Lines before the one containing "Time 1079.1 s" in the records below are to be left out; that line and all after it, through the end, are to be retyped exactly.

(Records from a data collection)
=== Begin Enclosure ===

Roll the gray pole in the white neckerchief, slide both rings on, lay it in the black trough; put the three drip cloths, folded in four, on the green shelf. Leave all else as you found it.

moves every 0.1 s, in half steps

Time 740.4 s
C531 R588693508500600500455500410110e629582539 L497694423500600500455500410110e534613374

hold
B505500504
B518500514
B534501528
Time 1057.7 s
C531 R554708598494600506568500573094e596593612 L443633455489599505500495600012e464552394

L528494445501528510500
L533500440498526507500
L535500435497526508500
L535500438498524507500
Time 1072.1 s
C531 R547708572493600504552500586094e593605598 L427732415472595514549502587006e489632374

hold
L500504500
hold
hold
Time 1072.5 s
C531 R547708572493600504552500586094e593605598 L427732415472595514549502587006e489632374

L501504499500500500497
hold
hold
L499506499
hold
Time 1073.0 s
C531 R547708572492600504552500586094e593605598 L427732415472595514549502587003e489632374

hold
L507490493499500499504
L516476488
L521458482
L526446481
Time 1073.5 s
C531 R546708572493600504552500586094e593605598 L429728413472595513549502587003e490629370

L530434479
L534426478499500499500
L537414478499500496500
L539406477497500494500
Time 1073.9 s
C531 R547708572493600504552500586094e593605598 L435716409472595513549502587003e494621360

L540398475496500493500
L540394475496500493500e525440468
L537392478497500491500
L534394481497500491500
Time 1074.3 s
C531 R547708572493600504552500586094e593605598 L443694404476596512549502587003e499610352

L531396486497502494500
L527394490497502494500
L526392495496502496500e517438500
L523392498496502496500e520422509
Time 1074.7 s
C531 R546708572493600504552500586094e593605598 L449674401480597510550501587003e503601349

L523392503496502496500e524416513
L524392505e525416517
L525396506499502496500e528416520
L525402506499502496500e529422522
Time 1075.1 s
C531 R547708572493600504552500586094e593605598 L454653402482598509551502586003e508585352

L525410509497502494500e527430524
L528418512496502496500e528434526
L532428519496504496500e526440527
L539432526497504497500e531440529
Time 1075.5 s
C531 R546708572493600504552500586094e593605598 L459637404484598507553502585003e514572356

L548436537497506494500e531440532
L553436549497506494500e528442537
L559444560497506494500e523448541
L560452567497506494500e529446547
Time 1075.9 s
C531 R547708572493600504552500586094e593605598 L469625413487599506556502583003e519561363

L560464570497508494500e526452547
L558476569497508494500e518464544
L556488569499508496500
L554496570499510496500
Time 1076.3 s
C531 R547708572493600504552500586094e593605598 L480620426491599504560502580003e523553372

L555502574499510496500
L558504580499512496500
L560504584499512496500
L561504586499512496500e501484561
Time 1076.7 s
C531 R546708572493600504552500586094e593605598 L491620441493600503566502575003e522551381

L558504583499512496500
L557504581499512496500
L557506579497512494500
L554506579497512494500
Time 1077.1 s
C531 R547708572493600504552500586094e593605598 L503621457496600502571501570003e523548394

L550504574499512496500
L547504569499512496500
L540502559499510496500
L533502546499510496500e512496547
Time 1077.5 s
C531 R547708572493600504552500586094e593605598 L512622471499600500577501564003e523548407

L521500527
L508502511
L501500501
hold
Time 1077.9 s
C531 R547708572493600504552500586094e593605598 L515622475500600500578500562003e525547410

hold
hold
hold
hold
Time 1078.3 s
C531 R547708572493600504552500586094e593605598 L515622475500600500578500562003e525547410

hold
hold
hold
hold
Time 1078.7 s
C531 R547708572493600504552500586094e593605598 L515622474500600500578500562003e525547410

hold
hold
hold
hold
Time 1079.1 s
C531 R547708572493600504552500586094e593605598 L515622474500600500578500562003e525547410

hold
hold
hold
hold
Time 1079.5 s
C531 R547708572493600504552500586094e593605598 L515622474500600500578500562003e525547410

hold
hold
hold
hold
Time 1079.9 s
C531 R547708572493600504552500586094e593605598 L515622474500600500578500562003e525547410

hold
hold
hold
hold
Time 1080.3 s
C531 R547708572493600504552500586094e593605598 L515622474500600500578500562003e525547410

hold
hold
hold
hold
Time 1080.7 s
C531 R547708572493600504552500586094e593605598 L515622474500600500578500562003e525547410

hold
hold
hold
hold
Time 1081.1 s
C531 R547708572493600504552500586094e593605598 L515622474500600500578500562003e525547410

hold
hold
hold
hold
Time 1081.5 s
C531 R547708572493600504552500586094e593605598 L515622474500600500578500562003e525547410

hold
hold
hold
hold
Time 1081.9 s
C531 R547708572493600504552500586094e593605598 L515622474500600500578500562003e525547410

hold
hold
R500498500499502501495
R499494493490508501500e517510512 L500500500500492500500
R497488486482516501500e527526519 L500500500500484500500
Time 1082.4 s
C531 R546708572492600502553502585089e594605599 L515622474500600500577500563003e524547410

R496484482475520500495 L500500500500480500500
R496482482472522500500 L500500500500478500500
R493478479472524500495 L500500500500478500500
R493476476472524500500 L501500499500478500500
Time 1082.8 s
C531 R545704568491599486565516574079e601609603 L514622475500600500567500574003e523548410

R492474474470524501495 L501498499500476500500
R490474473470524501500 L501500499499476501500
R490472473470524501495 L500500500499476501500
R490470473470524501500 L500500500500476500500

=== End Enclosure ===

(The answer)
Time 1079.1 s
C531 R547708572493600504552500586094e593605598 L515622474500600500578500562003e525547410

hold
hold
hold
hold
Time 1079.5 s
C531 R547708572493600504552500586094e593605598 L515622474500600500578500562003e525547410

hold
hold
hold
hold
Time 1079.9 s
C531 R547708572493600504552500586094e593605598 L515622474500600500578500562003e525547410

hold
hold
hold
hold
Time 1080.3 s
C531 R547708572493600504552500586094e593605598 L515622474500600500578500562003e525547410

hold
hold
hold
hold
Time 1080.7 s
C531 R547708572493600504552500586094e593605598 L515622474500600500578500562003e525547410

hold
hold
hold
hold
Time 1081.1 s
C531 R547708572493600504552500586094e593605598 L515622474500600500578500562003e525547410

hold
hold
hold
hold
Time 1081.5 s
C531 R547708572493600504552500586094e593605598 L515622474500600500578500562003e525547410

hold
hold
hold
hold
Time 1081.9 s
C531 R547708572493600504552500586094e593605598 L515622474500600500578500562003e525547410

hold
hold
R500498500499502501495
R499494493490508501500e517510512 L500500500500492500500
R497488486482516501500e527526519 L500500500500484500500
Time 1082.4 s
C531 R546708572492600502553502585089e594605599 L515622474500600500577500563003e524547410

R496484482475520500495 L500500500500480500500
R496482482472522500500 L500500500500478500500
R493478479472524500495 L500500500500478500500
R493476476472524500500 L501500499500478500500
Time 1082.8 s
C531 R545704568491599486565516574079e601609603 L514622475500600500567500574003e523548410

R492474474470524501495 L501498499500476500500
R490474473470524501500 L501500499499476501500
R490472473470524501495 L500500500499476501500
R490470473470524501500 L500500500500476500500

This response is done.